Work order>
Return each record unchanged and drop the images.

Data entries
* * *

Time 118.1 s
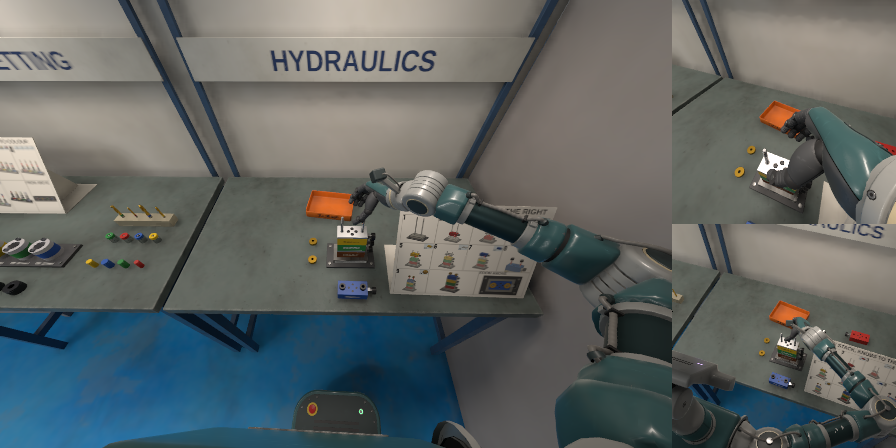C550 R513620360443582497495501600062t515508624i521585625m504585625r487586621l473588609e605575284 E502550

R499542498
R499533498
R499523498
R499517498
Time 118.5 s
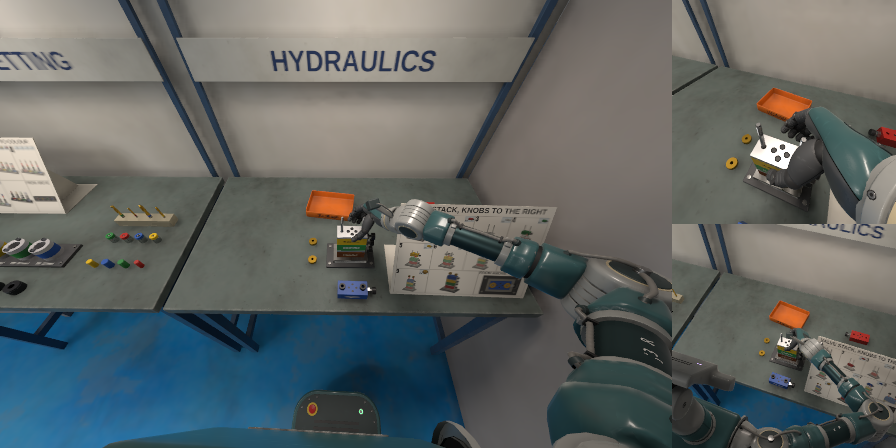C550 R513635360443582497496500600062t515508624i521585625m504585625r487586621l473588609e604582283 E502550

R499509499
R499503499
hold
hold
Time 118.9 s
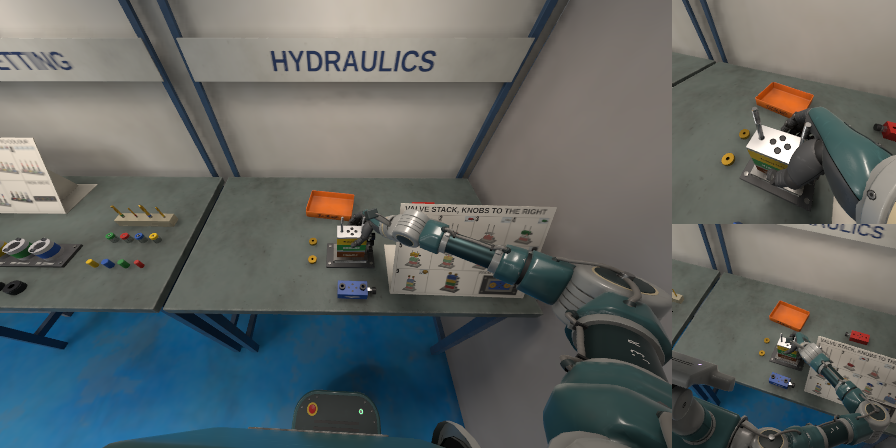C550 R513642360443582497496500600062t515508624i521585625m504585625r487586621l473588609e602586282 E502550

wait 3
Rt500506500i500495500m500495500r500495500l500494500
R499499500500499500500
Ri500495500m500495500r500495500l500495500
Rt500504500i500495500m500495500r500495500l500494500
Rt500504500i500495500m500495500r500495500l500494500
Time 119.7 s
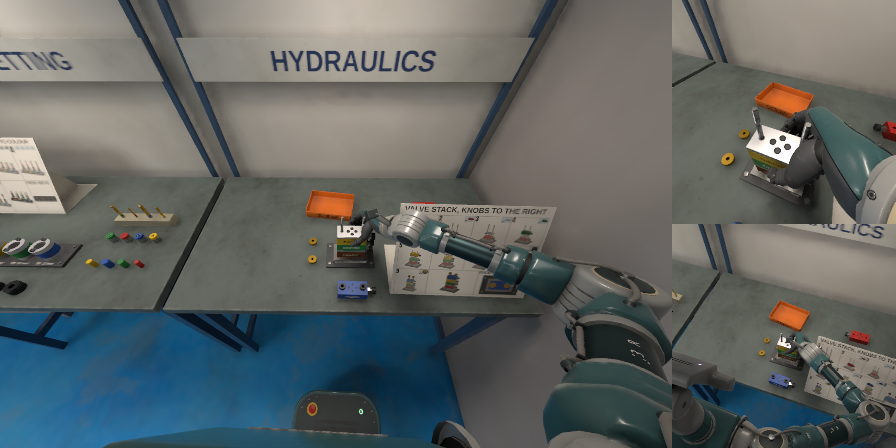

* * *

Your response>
Time 118.1 s
C550 R513620360443582497495501600062t515508624i521585625m504585625r487586621l473588609e605575284 E502550

R499542498
R499533498
R499523498
R499517498
Time 118.5 s
C550 R513635360443582497496500600062t515508624i521585625m504585625r487586621l473588609e604582283 E502550

R499509499
R499503499
hold
hold
Time 118.9 s
C550 R513642360443582497496500600062t515508624i521585625m504585625r487586621l473588609e602586282 E502550

wait 3
Rt500506500i500495500m500495500r500495500l500494500
R499499500500499500500
Ri500495500m500495500r500495500l500495500
Rt500504500i500495500m500495500r500495500l500494500
Rt500504500i500495500m500495500r500495500l500494500
Time 119.7 s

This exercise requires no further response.